# Where did the angle convention originate?

Where did the angle convention (in mathematics) come from?

One would imagine that a clockwise direction would be more 'natural' (given sundials & the like, also a magnetic compass dial).

Also, given time and direction conventions, one would imagine that the zero degree line would be vertical.

There are two parts to this question: (1) Why do we measure angles anticlockwise? (2) Why do we take the zero degree line to be along the $x$-axis.

• I don't know the history but now I'm curious too - good question! Before Descartes, presumably there was already a standard depiction of the number system as a horizontal line, with direction of increase being to the right as that's the direction of writing in Europe. (In versions of software localized for Semitic languages, the direction of increase is R->L, and e.g. the order of "OK Cancel" buttons gets reversed.) Perhaps Descartes built upon the existing 1D portrayal and used the next available dimension. Whether here or in Arabia, the vertical direction of increase is up, not down. (cont) – BrianO Oct 30 '15 at 3:21
• @BrianO: The cultural aspect never occurred to me! – copper.hat Oct 30 '15 at 3:25
• Given that orientation, and sin, cos and tan being what they are, it seems the direction of increase for angles has to go from $\theta=0$ at $(1,0)$ to $0 < \theta < \frac {\pi} 2$ in the first quadrant -- hence, counterclockwise. // This all sounds plausible, anyway to me(!)... but take with a boulder of salt: I've never read Descartes on analytic geometry, nor checked out manuscripts of Nicolas of Cusa, etc. – BrianO Oct 30 '15 at 3:25
• @BrianO sounds very plausible. – Ben Grossmann Oct 30 '15 at 12:08
• This question has essentially been asked and answered on History of Science and Mathematics over here. The post there was inspired by the same ME.SE post. I suggest to merge this post with the HSM post. – Danu Oct 30 '15 at 21:08

## 3 Answers

This is by no means answering the question as it is. However, It is just to give a historical piece (taken from "The history of Stokes' Theorem" written by Katz) that might come handy when thinking of the first part of the question (CW vs. CCW or ACW).

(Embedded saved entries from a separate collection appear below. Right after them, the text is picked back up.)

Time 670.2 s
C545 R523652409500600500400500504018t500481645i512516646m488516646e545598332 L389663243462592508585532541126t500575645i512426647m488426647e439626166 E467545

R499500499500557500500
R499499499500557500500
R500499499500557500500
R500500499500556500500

As it can be seen, Green's theorem as introduced by Cauchy is undecided about the orientation of the curve.

I repeat that I didn't attempt to answer the question as asked. I just try to extend the question a bit hoping that it helps us to find the answer (if any) to the original question.

We measure the angles with the $x$-axis. So one of the arm of the angle is $x$-axis and the other arm is also on $x$-axis if the angle is zero. This is why we take zero degree line along the $x$-axis.

In rectangular coordinate system we have four quadrants. Now we move the second arm which is fixed to the origin. When we move the second arm in counter clockwise direction then we have pattern of going from quadrant I-II-III-IV.

In history mathematicians worked on height and distance problems in which they were required to find height of a tower(say) without directly measuring it. In those problems they required to find the angle between the line of sight(seeing the highest point on the tower) and the surface of Earth. This means we go counter clockwise for measuring the angle.

Today we have coordinate transformation so we can always define everything in new coordinate system according to are convenience.

In my class text book of mathematics while doing trigonometry I found this problem and I searched for the solution. Above thing is what I got while searching for the solution.

• I would suspect that the sun and astronomy would have had a greater influence on convention. In any case, the above doesn't show why you would measure angles in an anticlockwise manner. – copper.hat Oct 30 '15 at 3:46

It is perhaps "natural" to adopt these two conventions:

1. The zero angle "should" correspond to the positive $$x$$-axis.
2. Small but positive angles "should" be in the quadrant where $$x$$ and $$y$$ are positive.

Given that we also adopt the convention that the $$x$$-axis points rightwards and the $$y$$-axis points upwards, the anticlockwise convention then also necessarily follows.